Nous avons découvert le Musée du poète ferrailleur par hasard, en 2015. Alors que nous roulions sans prêter attention au paysage, notre regard fut saisi par le spectacle d’une étonnante prairie. On y voyait trôner au loin des tours biscornues et colorées de plusieurs mètres de hauteur, à mi-chemin entre le décor d’un film de Tim Burton et le palais du Facteur Cheval.
Notre curiosité piquée, nous nous sommes arrêtés. Une pancarte nous signifiait que nous étions devant « l’univers du poète ferrailleur ». Rien que ça ! Dommage, c’était fermé. Nous sommes revenus quelques mois plus tard, aux heures d’ouverture. Quatre heures pour flâner dans ce lieu, à mi-chemin entre le décor d’un film de Tim Burton et le palais du Facteur Cheval, c’était beaucoup trop court.
Un an plus tard, nous sommes retournés cette fois pour faire connaissance avec le créateur de cet univers : Robert Coudray.
Nous avons passé une journée à ses côtés. Puis deux, puis trois, puis quatre… Aujourd’hui, nous ne les comptons plus. Peu à peu, au contact de cet homme hors du commun et de son univers fantasque et fantastique, un désir de film s’est imposé, avec une interrogation en filigrane : où va-t-il chercher toute cette énergie ? Que cherche-t-il à raconter ou se raconter en s’adonnant sans limite à son travail de création ?

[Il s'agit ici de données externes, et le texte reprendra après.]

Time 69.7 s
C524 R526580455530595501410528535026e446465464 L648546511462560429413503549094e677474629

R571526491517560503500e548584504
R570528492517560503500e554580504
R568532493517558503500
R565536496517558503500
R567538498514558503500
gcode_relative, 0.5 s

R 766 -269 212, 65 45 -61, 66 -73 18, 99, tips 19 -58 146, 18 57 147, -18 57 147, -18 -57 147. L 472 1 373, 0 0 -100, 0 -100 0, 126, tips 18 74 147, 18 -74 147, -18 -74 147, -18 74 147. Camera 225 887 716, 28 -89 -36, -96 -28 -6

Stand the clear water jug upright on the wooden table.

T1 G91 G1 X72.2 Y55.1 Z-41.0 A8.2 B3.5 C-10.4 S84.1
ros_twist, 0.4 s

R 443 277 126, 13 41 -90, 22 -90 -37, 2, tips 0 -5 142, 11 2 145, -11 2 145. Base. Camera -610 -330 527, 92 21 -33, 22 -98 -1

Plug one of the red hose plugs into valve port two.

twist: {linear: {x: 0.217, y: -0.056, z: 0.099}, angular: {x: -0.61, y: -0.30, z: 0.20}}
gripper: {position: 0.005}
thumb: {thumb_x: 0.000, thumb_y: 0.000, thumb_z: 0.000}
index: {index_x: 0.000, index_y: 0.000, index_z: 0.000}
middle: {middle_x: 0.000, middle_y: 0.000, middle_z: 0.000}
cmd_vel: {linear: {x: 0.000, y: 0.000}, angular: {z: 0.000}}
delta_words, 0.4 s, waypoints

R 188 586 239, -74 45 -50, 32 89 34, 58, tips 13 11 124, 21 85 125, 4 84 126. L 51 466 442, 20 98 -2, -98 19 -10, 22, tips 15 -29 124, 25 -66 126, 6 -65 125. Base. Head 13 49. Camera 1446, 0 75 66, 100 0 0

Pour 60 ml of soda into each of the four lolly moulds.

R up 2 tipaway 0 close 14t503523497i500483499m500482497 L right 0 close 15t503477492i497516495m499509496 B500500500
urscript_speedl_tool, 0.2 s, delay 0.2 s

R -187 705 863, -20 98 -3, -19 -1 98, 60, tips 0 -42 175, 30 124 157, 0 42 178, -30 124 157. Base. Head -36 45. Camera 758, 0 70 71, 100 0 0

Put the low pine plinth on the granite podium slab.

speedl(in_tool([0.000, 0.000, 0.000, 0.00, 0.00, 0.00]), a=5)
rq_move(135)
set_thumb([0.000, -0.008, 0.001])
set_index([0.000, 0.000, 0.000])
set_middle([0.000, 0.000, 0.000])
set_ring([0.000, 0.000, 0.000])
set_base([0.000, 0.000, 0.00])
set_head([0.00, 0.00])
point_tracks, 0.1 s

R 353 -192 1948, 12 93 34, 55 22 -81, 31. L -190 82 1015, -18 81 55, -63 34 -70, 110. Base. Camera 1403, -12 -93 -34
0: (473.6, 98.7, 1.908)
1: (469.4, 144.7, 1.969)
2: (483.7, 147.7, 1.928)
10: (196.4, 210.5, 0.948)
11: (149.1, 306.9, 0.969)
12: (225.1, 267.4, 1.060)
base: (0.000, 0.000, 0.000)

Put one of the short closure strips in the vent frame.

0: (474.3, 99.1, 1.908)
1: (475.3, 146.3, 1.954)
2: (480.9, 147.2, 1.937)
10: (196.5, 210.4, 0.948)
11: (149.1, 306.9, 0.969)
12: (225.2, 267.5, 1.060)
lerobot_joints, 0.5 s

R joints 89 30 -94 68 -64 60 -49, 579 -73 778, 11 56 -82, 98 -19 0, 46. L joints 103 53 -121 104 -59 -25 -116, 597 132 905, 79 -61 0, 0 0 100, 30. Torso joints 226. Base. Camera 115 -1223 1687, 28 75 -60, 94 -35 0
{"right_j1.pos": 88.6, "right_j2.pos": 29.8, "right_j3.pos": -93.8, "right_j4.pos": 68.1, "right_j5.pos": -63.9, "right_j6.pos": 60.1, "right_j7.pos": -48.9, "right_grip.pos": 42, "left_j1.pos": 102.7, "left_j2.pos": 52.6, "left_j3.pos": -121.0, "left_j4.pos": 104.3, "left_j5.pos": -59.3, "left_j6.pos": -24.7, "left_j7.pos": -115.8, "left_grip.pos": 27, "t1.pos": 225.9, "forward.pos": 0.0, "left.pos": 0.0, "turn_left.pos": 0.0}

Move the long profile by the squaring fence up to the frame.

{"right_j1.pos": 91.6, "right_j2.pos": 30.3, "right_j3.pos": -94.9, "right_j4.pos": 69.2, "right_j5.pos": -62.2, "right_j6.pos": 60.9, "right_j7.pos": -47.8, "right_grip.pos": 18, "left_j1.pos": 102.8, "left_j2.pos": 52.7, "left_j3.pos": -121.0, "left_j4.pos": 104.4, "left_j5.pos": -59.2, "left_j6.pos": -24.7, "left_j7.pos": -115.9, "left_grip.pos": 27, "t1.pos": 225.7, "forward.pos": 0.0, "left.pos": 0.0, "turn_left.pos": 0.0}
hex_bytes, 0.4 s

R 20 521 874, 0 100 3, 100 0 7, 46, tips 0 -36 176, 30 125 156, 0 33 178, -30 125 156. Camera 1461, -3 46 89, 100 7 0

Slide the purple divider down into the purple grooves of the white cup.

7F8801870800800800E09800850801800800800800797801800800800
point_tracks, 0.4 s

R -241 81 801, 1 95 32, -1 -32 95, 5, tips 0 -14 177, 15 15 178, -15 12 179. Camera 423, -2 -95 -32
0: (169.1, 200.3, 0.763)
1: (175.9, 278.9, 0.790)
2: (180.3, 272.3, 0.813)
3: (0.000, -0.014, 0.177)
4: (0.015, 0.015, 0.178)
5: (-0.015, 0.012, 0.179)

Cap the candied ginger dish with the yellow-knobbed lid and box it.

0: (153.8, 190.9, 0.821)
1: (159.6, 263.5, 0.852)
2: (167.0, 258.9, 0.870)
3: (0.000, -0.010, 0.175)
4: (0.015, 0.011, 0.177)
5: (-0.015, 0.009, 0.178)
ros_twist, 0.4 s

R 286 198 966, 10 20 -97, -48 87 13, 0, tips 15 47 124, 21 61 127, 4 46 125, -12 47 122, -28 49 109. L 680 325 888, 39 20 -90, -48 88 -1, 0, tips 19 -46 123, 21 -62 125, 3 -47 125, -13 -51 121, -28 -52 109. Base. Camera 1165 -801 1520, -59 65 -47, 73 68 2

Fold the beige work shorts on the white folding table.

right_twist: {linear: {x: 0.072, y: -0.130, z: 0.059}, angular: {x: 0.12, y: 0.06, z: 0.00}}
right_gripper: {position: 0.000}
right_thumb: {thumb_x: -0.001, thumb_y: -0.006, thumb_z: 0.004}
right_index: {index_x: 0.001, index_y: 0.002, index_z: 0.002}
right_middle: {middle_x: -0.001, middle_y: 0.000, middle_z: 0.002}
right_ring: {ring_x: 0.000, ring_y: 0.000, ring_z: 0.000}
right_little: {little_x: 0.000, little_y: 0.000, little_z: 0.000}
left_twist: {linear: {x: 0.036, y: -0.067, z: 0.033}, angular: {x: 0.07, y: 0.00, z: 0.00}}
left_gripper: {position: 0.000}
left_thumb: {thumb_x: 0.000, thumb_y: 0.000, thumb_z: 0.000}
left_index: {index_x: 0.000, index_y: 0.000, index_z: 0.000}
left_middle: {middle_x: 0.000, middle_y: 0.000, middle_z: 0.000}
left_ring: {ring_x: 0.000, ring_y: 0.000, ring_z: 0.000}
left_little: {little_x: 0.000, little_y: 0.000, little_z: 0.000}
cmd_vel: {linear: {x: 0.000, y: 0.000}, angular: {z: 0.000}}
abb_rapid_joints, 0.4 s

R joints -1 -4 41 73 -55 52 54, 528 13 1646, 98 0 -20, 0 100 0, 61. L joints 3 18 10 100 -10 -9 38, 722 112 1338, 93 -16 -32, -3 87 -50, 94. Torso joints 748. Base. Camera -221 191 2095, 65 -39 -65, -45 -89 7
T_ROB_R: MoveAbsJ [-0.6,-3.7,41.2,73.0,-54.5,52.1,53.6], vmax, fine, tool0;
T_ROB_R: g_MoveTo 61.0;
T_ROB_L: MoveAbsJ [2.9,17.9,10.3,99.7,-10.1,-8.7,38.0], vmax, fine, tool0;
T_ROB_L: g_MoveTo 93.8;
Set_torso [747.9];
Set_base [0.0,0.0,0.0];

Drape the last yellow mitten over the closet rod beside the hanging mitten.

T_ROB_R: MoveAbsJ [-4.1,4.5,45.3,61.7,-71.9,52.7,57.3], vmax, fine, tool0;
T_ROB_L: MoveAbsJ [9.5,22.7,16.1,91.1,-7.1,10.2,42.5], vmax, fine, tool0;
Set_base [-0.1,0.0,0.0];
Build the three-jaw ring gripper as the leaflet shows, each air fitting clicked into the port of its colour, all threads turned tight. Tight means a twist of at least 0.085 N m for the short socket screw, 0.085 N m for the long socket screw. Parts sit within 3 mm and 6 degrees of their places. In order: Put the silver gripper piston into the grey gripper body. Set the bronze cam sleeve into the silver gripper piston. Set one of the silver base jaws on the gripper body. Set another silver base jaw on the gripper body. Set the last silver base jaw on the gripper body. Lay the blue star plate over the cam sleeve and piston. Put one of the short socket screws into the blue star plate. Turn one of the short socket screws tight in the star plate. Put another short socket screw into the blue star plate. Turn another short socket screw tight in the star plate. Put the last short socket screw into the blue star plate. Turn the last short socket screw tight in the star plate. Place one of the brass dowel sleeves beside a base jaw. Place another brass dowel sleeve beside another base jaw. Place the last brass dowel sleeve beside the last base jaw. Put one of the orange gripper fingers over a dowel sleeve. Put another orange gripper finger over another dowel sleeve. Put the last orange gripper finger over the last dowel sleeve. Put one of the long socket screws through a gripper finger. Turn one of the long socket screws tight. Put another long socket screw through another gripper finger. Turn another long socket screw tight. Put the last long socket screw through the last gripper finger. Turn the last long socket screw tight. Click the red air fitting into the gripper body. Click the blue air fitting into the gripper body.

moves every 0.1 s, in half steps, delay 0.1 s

En mai 2019, Robert a perdu son fils adoptif, Elie, dans un accident de voiture. Il avait 30 ans. Un drame qui l’a profondément bouleversé. Né au Rwanda, il avait été adopté par Robert et son ancienne femme, Nanou, à l’âge de quatre ans.
Elie est décédé en plein milieu du tournage de la fiction « Heureux les fêlés ». Robert aurait pu s’écrouler et tout abandonner. Mais grâce à son entourage, il s’est relevé très vite. Mais la blessure de la disparition d’Elie est toujours là, sous-jacente. Tout au long de notre documentaire, nous nous demanderons pourquoi la création est devenue au fil des années une nécessité pour Robert. Qu’a-t-il besoin d’exprimer et de transmettre ?
Cette confrontation à la mort de son fils le renvoie maintenant à sa propre finitude, à sa propre mort. Elle soulève de nombreux questionnements chez Robert.
Dès lors, notre désir de film a pris forme : il s’agira du portrait d’un homme qui tente de sublimer sa douleur, de transformer une colère et un sentiment d’injustice en objet d’art. La construction de ce palais ira au-delà de l’acte de résilience. Nos différents repérages nous ont permis de comprendre que ce palais est devenu aujourd’hui une priorité absolue pour Robert, l’essence même de son travail de création, la création la plus intime qu’il n’ait jamais réalisé.